Kra (letter)

ĸ in a Greenlandic–Danish dictionary from 1926

Kra (Κʻ / ĸ) is a glyph formerly used to write the Kalaallisut language of Greenland and is now only found in Nunatsiavummiutut, a distinct Inuktitut dialect. It is visually similar to a Latin small capital letter K and the Greek letter kappa κ.

It is used to denote the sound written as [q] in the International Phonetic Alphabet (the voiceless uvular plosive).
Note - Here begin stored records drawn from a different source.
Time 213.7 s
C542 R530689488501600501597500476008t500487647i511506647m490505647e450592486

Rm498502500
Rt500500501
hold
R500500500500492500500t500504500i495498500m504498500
For collation purposes, it is therefore considered to be a type of q, rather than a type of k, and should sort near q.

Its Unicode code point for the lowercase form is U+0138 ĸ LATIN SMALL LETTER KRA (HTML ĸ). If this is unavailable, q is substituted. The letter can be capitalized as Κʻ, but it is not encoded separately as a single letter because it is very similar to the Latin capital letter K followed by the six-shaped apostrophe (turned high comma ʻ).
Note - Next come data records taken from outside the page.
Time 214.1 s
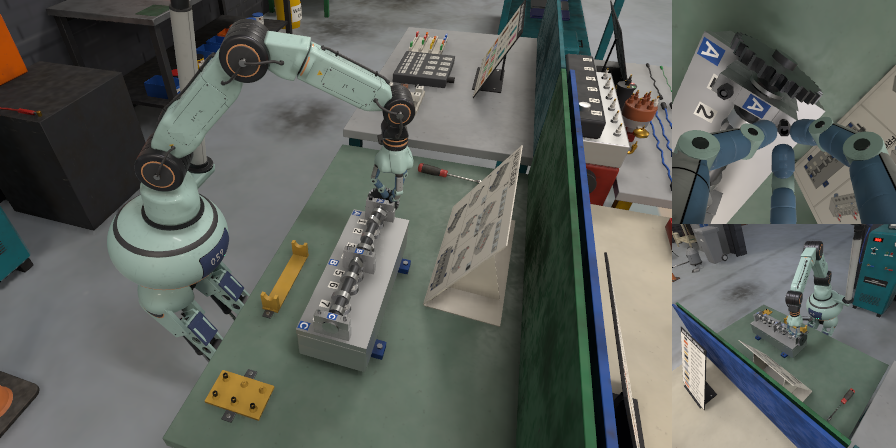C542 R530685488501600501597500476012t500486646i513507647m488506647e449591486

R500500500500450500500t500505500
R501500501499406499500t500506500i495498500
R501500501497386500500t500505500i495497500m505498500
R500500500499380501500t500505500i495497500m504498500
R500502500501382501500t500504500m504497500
In 1973, a spelling reform replaced the use of kra in Greenlandic with Latin small letter q (and the associated Latin capital letter Q).[1]

Kra, small caps K (if present), and Cyrillic small к, using the fonts: Arial, Times New Roman, Doulos SIL, Cambria, Linux Libertine, Andron Mega Corpus, Adobe Minion Pro, Courier New, and Consolas. Second row: italics, using the same fonts.

Notes

  1. "Greenlandic alphabet" (PDF). Evertype. Retrieved 2009-06-23.